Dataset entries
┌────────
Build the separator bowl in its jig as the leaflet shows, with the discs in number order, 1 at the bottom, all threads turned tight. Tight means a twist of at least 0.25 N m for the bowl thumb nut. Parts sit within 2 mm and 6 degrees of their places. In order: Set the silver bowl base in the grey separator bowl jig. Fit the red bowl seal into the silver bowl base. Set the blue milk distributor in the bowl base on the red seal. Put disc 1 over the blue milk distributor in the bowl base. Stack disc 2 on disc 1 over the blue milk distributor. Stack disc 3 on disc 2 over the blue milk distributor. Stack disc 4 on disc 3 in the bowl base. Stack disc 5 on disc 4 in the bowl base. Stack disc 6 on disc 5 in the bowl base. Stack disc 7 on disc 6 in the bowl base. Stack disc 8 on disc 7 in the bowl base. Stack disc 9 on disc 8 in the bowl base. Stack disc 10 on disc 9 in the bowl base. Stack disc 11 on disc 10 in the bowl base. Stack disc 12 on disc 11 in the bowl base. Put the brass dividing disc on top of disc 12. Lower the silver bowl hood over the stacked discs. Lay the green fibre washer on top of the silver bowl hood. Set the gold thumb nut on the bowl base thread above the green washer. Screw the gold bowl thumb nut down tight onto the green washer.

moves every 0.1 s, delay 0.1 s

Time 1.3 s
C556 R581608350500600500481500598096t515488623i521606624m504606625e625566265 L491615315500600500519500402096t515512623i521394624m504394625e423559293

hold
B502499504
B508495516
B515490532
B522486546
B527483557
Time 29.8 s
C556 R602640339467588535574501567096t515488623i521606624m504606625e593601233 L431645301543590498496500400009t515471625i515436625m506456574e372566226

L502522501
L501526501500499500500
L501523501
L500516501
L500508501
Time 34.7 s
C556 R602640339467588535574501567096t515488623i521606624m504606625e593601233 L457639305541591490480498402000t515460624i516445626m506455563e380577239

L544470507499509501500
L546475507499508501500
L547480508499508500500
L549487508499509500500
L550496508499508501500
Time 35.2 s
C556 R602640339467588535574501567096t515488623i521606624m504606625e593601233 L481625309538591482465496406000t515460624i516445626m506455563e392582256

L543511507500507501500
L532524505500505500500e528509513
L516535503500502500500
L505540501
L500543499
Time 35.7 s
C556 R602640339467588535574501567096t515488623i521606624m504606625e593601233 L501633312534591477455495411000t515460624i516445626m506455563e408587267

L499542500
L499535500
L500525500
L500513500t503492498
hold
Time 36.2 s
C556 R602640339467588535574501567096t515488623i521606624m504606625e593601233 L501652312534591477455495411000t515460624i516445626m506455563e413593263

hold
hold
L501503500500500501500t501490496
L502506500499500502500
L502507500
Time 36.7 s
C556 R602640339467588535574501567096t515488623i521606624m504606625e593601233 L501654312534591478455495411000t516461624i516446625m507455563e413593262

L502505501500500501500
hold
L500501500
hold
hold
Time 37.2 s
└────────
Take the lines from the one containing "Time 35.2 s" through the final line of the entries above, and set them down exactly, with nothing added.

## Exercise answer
Time 35.2 s
C556 R602640339467588535574501567096t515488623i521606624m504606625e593601233 L481625309538591482465496406000t515460624i516445626m506455563e392582256

L543511507500507501500
L532524505500505500500e528509513
L516535503500502500500
L505540501
L500543499
Time 35.7 s
C556 R602640339467588535574501567096t515488623i521606624m504606625e593601233 L501633312534591477455495411000t515460624i516445626m506455563e408587267

L499542500
L499535500
L500525500
L500513500t503492498
hold
Time 36.2 s
C556 R602640339467588535574501567096t515488623i521606624m504606625e593601233 L501652312534591477455495411000t515460624i516445626m506455563e413593263

hold
hold
L501503500500500501500t501490496
L502506500499500502500
L502507500
Time 36.7 s
C556 R602640339467588535574501567096t515488623i521606624m504606625e593601233 L501654312534591478455495411000t516461624i516446625m507455563e413593262

L502505501500500501500
hold
L500501500
hold
hold
Time 37.2 s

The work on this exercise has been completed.